Neither team shot the ball very well in the first half, but the Cougars got the boost they needed early in the second quarter thanks to a terrific hustle play by Arthur Trask. The junior guard chased down a long rebound along the sideline on a missed 3-point attempt by the Blue Devils, leapt into the air as he was going out of bounds and, like the aforementioned Robinson trying to gun down a runner at first from the third base line, fired an off-balance pass to the other end of the court.

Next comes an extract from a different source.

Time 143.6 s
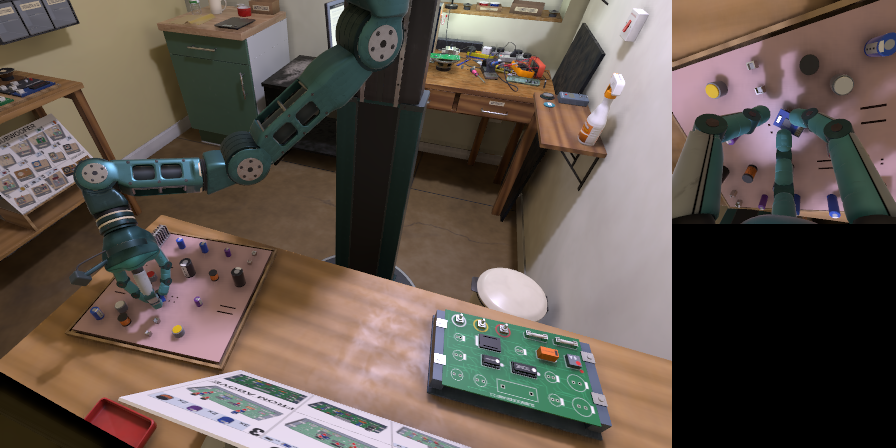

A hustling John Moloney beat all of the Blue Devils down the floor and collected the pass for an easy lay-up that gave the Cougars a 14-8 lead.

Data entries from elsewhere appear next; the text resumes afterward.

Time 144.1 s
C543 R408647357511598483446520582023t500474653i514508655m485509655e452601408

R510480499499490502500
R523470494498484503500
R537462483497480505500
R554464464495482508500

“I wasn’t even sure if I’d knocked the ball out or (Lewiston) knocked it out,” Trask said, “but I went for it, saw white in the corner of my eye and gunned it and John Moloney was there.”

Even though the Devils played solid defense and held them to just 38 percent shooting, the Cougars made the most of a 10-3 advantage on the offensive boards to build a 10-point cushion going into the halftime break.

“They worked very well on the offensive glass,” said Blais. “We knew they could get after it, but they did a much better job on the offensive boards than what we’ve seen before and what we really expected.”

Much of that work was done by the Cougars’ 6-foot-1 “big men”, Paytas and Adam Gilbert (11 points, 10 rebounds), who were active at both ends of the floor and were either rewarded for their hard work by Trask (five assists) and Moloney (four assists) with passes into the paint or with putbacks off of the offensive glass.

Joe Stachowiak had 12 points and Jon Fournier nine for the Blue Devils, who like Mt. Blue, struggled in the second half of the season after a 6-0 start but couldn’t recover quickly enough.

“We’re losing six seniors who, in their own ways, have really meant a lot to this team,” Blais said. “They’re a bunch of great guys, a great group of kids, and no matter what we went through, they just never quit.”